FIGURE 1. Model north-south magnetic field ($B_{\theta }$) measurements for a spacecraft as it passes through a dipolarization, plasmoid and TCR associated with a magnetic reconnection event. Notably, a significant deflection occurs as the spacecraft travels through the center of this region, with directionality of the field even possibly being reversed (going from positive to negative).

Only recently has there been sufficient data to catalog and identify large numbers of reconnection events in Saturn's magnetosphere. During 2006 the Cassini spacecraft executed a series of tail orbits to a maximum downtail distance of 68 $R_S$ (1 $R_S$ = 60,268 km) and reconnection signatures from these data were cataloged by Jackman et al. (2007), Hill et al. (2008). These catalogs were built upon in Jackman et al. (2011), where 34 additional plasmoid signatures were identified in the 2006 orbit, and again expanded in Jackman et al. (2014) which reported a total of 99 events, 86 of which are identified moving tailward. Estimations of mass loss from large-scale events in this catalog could not balance the mass gain in the system from Enceladus and other sources (Bagenal and Delamere, 2011). Multiple theories have been submitted to account for this imbalance including unobserved mass loss in the magnetospheric flanks (Burkholder et al., 2017; Ma et al., 2017), through small scale processes (Bagenal and Delamere, 2011), simply that the definition of reconnection event duration under-accounted for the mass in a plasma structure (Cowley et al., 2015), or unaccounted for reconnection on the day-side may balance the mass transfer budget (Guo et al., 2018). Most recently, Smith et al. (2016) attempted to more fully quantify the mass imbalance through the creation of a more comprehensive model and catalog of tail reconnection events. This model was applied to the equatorial dawn flank orbits and midnight tail orbits of 2006, the dusk flank orbits of 2009, and similar low latitude dusk orbits throughout 2010. Across this observing window 2093 individual events were identified and validated forming a substantial catalog of reconnection events for Saturn’s magnetosphere.
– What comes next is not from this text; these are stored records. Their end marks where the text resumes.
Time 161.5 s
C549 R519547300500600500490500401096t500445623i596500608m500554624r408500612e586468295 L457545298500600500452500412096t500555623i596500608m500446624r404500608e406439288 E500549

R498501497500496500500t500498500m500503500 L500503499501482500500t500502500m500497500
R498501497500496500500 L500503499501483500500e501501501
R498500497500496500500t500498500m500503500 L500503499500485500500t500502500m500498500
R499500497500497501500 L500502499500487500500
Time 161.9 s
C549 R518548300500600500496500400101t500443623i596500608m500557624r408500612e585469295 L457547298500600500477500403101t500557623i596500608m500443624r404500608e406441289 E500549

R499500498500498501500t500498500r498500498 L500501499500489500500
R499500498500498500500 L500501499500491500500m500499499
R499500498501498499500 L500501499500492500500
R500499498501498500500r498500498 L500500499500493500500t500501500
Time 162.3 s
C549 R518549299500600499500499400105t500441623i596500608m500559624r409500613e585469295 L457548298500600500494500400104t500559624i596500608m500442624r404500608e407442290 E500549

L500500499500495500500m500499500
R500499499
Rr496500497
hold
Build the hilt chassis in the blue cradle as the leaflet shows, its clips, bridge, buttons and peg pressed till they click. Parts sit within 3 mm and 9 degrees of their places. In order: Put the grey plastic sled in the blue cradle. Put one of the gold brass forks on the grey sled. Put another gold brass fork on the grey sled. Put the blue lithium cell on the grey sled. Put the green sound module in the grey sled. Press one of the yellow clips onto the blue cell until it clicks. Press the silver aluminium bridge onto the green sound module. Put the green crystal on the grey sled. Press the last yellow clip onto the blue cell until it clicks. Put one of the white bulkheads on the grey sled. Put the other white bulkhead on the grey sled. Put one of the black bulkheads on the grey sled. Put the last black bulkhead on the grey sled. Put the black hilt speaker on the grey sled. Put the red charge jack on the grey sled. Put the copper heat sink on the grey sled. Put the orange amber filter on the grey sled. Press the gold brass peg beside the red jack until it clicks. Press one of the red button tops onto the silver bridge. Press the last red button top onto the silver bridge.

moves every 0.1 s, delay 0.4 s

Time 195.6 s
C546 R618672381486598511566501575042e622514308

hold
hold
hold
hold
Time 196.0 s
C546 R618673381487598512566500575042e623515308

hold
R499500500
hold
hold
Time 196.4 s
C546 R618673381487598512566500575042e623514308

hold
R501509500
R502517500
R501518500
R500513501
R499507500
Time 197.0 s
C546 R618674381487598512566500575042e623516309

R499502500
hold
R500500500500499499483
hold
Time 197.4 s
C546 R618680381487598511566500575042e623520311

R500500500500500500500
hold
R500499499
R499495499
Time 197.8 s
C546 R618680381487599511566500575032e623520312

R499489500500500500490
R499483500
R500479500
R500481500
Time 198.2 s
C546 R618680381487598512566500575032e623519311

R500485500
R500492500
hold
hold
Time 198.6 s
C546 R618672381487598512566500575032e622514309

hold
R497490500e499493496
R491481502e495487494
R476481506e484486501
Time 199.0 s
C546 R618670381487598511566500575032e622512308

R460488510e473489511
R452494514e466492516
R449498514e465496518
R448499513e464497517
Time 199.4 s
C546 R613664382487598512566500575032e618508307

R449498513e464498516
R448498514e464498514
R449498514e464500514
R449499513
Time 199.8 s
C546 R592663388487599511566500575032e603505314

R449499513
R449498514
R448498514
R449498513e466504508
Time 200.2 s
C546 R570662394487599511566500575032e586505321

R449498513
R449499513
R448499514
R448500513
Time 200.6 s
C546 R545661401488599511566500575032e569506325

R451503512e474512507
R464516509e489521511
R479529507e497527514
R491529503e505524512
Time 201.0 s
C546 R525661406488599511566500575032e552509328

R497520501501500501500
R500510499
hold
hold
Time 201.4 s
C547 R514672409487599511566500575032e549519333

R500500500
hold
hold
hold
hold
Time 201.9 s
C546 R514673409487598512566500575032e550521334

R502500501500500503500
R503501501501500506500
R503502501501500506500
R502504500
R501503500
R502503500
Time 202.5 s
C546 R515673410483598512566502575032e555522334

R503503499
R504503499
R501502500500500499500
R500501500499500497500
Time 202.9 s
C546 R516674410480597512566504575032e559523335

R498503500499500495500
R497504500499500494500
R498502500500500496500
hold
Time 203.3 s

However, their semi-automated technique required the selection of observationally defined limits and thresholds.

Here, we apply established methods of machine learning (ML) to planetary magnetospheric reconnection classification to expand these previous surveys to spatially cover the entire Kronian magnetosphere and temporally cover all of Cassini’s near Saturn lifetime. ML is an application of artificial intelligence that allows computers the ability to learn from large datasets and experience without being explicitly programmed. This method aides in the prevention of biases and limitations that would otherwise be imposed by a human created model, such as event size and spatial constraints. Furthermore, these models perform well at identifying underlying structures that humans otherwise would not, or could not, that are essential for classification and can be extrapolated to identify features in previously unobserved datasets and have already been implemented across the field of astrophysics to solve a variety of problems (Ruhunusiri, 2018; Ruhunusiri et al., 2018; Waldmann and Griffith, 2019).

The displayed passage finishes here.